Bane of babushki: Moscow's not-so-popular poplar
Moscow
Some call it ''Stalin's snow,'' others ''Roosevelt's revenge.'' Pookh - the cottony seed of poplar trees planted, local legend has it, on Franklin Roosevelt's advice to Josef Stalin - has suddenly blanketed Moscow in fluff.
The plague comes every year, usually around late May or June, in that snapshot instant known locally as spring.
It's as if someone far above has shaken an enormous box of Q-tips; torn a huge goosedown coat; or punctured Goodyear blimps full of cotton.
The pookh goes everywhere. In small bits, it climbs stairs. It sneaks through cracks in closet doors. It weaves itself into pedestrians' hair, sticks to car exhaust pipes, alights on ice cream.
''The ice cream is one of the main problems,'' says Viktor, a balding pedestrian evidently unaware he is sporting a pookh-y halo of white. Around him, near Moscow's central farm market, pookh falls like some Hollywood snowstorm.
Lyudmila, a husky female office worker, says her gripes are these: ''Pookh sticks to my face. It makes my nose tickle. It gets in my hair.''
Still, not everything said about pookh is bad.
Two lovebirds holding hands on a park bench are quick to aver that they, personally, feel pookh has gotten an unfairly bad name.

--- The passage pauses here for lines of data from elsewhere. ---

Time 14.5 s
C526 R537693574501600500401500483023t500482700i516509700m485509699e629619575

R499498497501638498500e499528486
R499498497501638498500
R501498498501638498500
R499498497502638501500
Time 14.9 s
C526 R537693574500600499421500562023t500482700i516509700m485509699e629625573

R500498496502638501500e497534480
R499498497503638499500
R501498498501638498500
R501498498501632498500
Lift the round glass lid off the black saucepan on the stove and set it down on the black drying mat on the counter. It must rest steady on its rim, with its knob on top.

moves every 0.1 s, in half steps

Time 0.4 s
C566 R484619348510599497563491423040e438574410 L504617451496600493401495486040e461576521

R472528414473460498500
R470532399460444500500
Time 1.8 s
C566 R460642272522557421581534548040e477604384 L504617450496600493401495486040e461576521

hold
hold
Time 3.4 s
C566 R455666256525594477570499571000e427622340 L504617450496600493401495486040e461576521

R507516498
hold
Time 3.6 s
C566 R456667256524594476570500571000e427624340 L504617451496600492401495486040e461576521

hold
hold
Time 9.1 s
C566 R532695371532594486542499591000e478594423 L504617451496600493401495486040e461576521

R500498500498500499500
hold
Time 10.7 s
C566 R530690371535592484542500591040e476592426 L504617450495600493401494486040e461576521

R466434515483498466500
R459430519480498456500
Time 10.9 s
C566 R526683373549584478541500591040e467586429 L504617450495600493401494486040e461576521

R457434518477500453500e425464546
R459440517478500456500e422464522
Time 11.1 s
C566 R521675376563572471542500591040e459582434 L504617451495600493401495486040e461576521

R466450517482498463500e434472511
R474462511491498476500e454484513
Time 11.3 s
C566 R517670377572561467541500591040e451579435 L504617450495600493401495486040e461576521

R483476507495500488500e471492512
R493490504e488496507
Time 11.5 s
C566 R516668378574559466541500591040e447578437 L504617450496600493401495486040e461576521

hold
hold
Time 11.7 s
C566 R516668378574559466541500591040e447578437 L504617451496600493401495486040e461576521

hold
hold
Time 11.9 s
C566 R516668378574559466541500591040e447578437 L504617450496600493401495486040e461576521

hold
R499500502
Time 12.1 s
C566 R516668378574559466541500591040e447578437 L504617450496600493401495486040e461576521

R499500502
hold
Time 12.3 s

''I like it,'' says the young girl. ''When the pookh really starts falling it is like snow. I like the idea of having snow when it's not winter, and when the city is green.''
Her boyfriend, the academic type, adds: ''Pookh comes from the poplar tree, only the female poplar. It's a tree that provides lots of oxygen, which is important in a big city like Moscow.''
A gaggle of young kids demonstrates that once pookh lands it tends to settle in cottony bunches on the ground, especially if there's been a bit of rain. Then you can light it with a match and it goes off like a sparkler on the Fourth of July.
A sidewalk fruit peddler offers this additional nice word about pookh; ''It actually cleans the air. It attracts the dirt from the air.''
As often in Moscow, the truth speaks through the babushka, the omniscient granny.
''Cleans the air?!'' huffs one solid specimen. ''That's absurd. Pookh dirties the air. It's a nuisance!''
She does accept the idea that pookh's parent trees are good for the city environment. And they're nice and green, another plus.
But pookh is just pookh, and once it comes, the best any self-respecting Moscow babushka can do is hope for a quick, torrential rain.
''You know,'' says a second babushka, ''one problem is that there are more and more of these trees every year. They grow like crazy. You can take a branch of one of them and stick it in the ground, don't even water it, and next year you'll have a poplar tree! That's why almost every tree in the city is a poplar.''
''If you cut them down, you pay a fine of 300 rubles, even if the tree is about to climb in your window!'' offers Lyudmila the office worker, adding, prudently, that she's never taken hatchet in hand and tried.
But another woman chimes in: ''In some of the newer regions of town, they don't plant these trees anymore.'' Another differs: ''They plant them, but they trim the top branches, so there's less pookh.''
So, when did all the trees get planted, anyway?
The legend speaks of something of a triple-play combo: Roosevelt to Stalin to pookh. On the surface, this makes sense, if only because the poplar in question seems to be the good old North American cottonwood.
But babushki, who should know, say the legend is all wrong: poplars and pookh came before Roosevelt and Stalin.
Still, the tale is too nice to ignore just because history may get in the way.
Besides, if one assumes Moscow's poplars date to around World War II, one might even write in a bit part for Churchill: Winnie the Pookhm.